Va detto che la Cina produce tanta, tantissima carne per il mercato interno, ma anche tanta ne esporta, soprattutto verso i mercati dell’Asia e di molti Paesi in via di sviluppo. Anche verso l’Occidente, per quanto in misura minore, che è dunque in parte responsabile di questo costante aumento della domanda.
Non è facile capire se e quanta carne made in China arrivi in Italia e dunque sulle nostre tavole: è probabilmente pochissima, ma sicuramente c’è. Lo conferma il fatto che negli ultimi anni, in occasione di varie emergenze alimentari, le nostre autorità sanitarie vietarono l’importazione di carne dalla Cina. Che quindi in condizioni normali viene importata eccome.
Quel che è certo è che dalla Cina compriamo oltre mezzo miliardo di euro di prodotti alimentari l’anno, prevalentemente concentrato di pomodoro, riso, aglio e miele. Che è il motivo per cui negli anni abbiamo invitato i nostri lettori a scegliere con attenzione proprio questi prodotti.
Dal mio punto di vista, un paradiso per i virus. PS: animalisti dove siete? https://t.co/P2sxh7cgBk
— Roberto Burioni (@RobertoBurioni) February 19, 2023
Se abbiamo ricordato che Ezhou è relativamente vicina a Wuhan, un motivo c’è. E il motivo è che dopo il coronavirus, da più o meno la stessa zona della Cina potrebbe arrivare un’altra, pericolosa zoonosi (cos’è?), perché giganteschi allevamenti intensivi come questi ne favoriscono sicuramente lo sviluppo.
Lo ha fatto notare anche il virologo Roberto Burioni, che su Twitter ha condiviso un video dall’alto della struttura, sottolineando che “dal mio punto di vista è un paradiso per i virus” e invitando in qualche modo gli animalisti a farsi sentire.

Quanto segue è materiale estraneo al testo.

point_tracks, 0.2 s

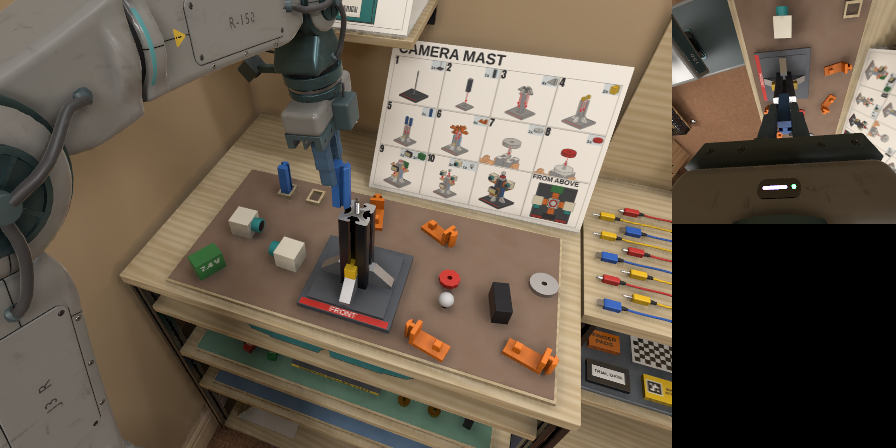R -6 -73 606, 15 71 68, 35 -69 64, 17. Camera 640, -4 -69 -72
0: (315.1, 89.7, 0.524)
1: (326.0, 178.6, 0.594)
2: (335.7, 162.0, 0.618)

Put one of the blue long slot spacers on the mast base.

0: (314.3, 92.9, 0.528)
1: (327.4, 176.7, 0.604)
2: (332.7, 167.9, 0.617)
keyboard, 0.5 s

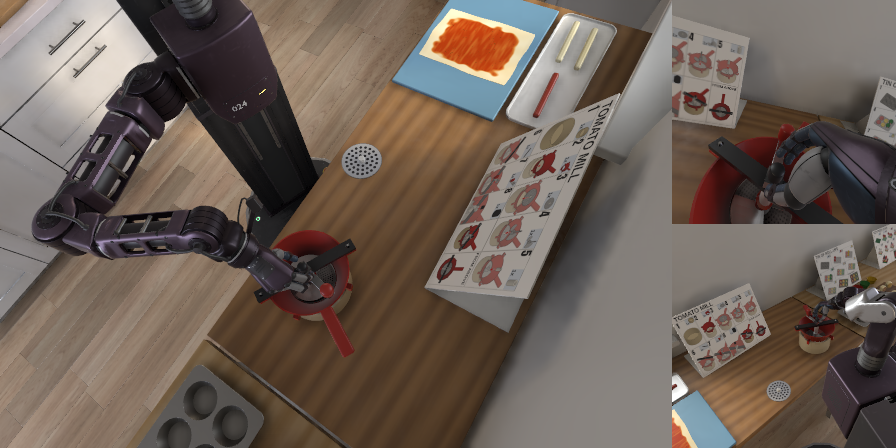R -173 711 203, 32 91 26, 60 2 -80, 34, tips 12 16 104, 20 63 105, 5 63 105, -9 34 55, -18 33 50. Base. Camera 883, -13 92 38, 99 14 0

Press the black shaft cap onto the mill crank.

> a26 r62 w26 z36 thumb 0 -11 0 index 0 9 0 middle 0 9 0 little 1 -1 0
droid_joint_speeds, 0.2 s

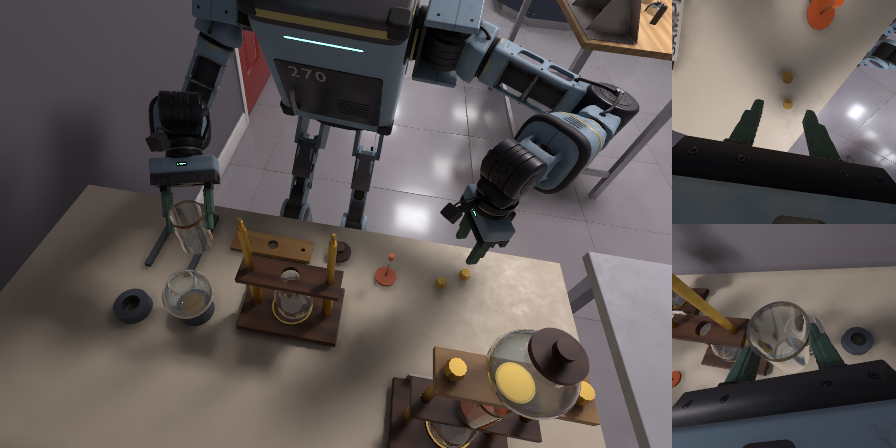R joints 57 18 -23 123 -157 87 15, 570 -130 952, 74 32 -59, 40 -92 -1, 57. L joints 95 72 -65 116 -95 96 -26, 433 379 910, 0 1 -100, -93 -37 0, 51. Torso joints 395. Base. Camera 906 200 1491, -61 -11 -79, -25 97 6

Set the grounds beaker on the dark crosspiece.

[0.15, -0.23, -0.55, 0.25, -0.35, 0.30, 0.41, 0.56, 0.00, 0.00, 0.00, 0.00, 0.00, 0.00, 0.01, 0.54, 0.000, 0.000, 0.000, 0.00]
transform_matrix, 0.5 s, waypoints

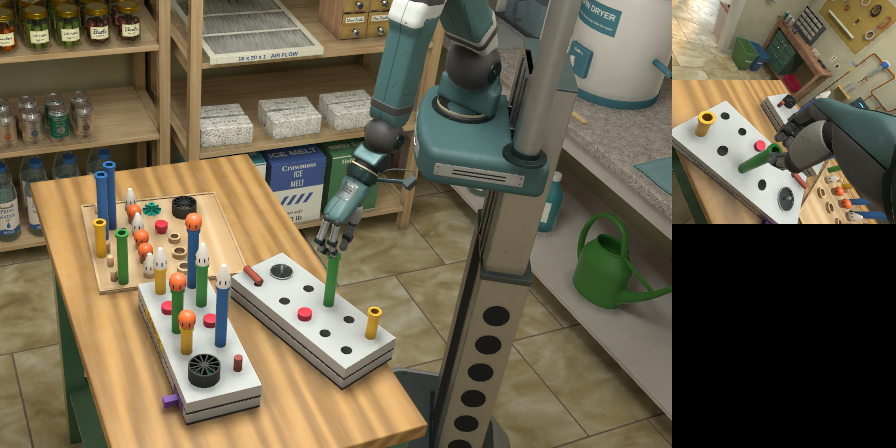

Il suo tweet ha raccolto oltre 500 like e una cinquantina di retweet, ma decisamente meglio (da questo punto di vista) ha fatto il post su Instagram di Selvaggia Lucarelli, che ha condiviso una foto dell’allevamento ricordando che “in Cina è stato costruito un grattacielo di 26 piani in cui saranno prodotti 1,2 milioni di maiali l’anno” e invitando le persone a una riflessione. La nota opinionista tv ha scritto così: “Non so a che punto sia il vostro percorso di presa di coscienza del problema allevamenti intensivi e consumo massiccio di carne, ma se volete bene al pianeta, agli animali, ai vostri figli, è il momento di abbandonare la spensieratezza nel vostro rapporto col consumo di cotolette, hamburger e bistecche”. Ha racimolato oltre 24mila like e quasi 2mila commenti. Non tutti di complimenti, ovviamente.